The other people Peter PMed being enmeshed in institutions would probably disagree with this.
I think about the changing role of leadership of these large ensembles that I have witnessed personally and read about. Conductor-less orchestras or any ensemble excite and interest me. I know, being a conductor of a church choir most of my life, that my approach has evolved and is very different from the way choirs were being conducted in the last century.
The New Reading Environment | Issue 32 | n+1
This is a weird little article I stumbled across. I found its perspective and observations very interesting.
New Grub Street – Wikipedia
It helped while reading “The New Reading Environment” link to find out that the authors (the editors) quoted from an 19th century author I had never heard of.
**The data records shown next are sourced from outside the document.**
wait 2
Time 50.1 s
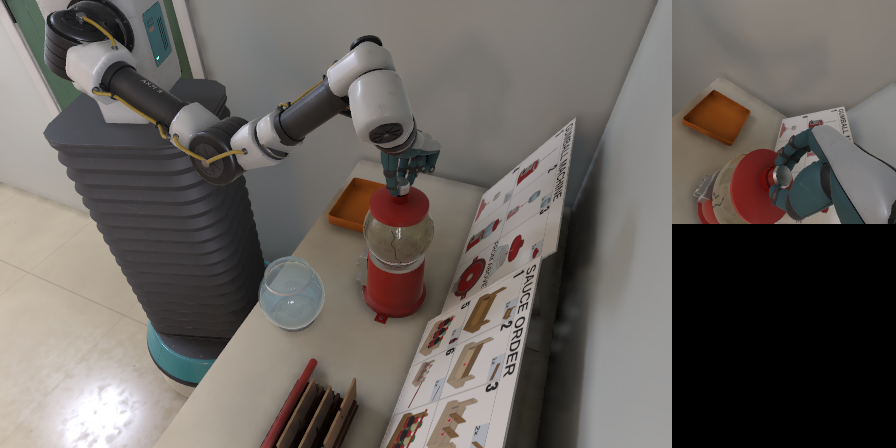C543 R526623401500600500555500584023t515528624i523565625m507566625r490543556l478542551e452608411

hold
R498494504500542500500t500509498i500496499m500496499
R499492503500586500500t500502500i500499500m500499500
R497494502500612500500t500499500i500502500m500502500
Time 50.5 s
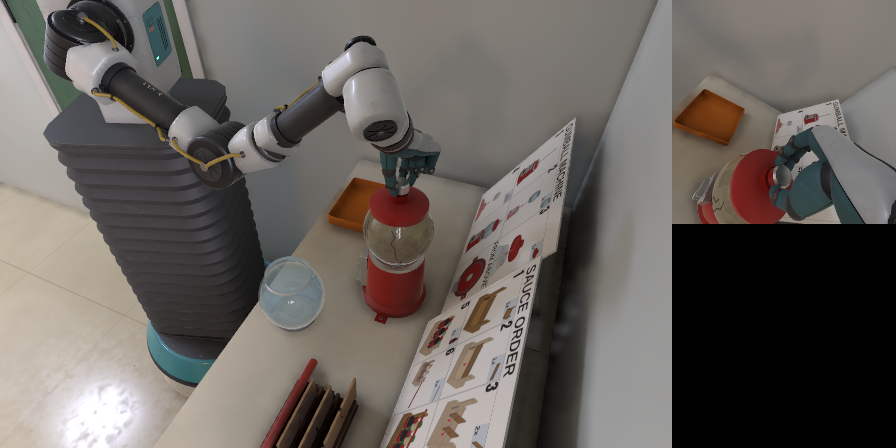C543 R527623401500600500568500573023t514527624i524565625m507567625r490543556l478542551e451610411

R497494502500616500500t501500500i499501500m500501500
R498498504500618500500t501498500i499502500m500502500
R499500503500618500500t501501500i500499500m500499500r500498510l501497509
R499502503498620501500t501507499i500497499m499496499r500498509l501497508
NYTimes: I Am Part of the Resistance Inside the Trump Administration
You’ve probably already heard about this, but I bookmarked it so that I could use my browser to read the comments which refused to come up on my tablet.
This article and the Woodward book (not yet released but see the next link to a review) both do not surprise me in their depiction of what’s happening. Rather they confirm many of my and other’s suspicions.
NYTimes: In ‘Fear,’ Bob Woodward Pulls Back the Curtain on President Trump’s ‘Crazytown’
I’m not a huge fan of Woodward’s. I have read a few books by him. I’ll probably read this one.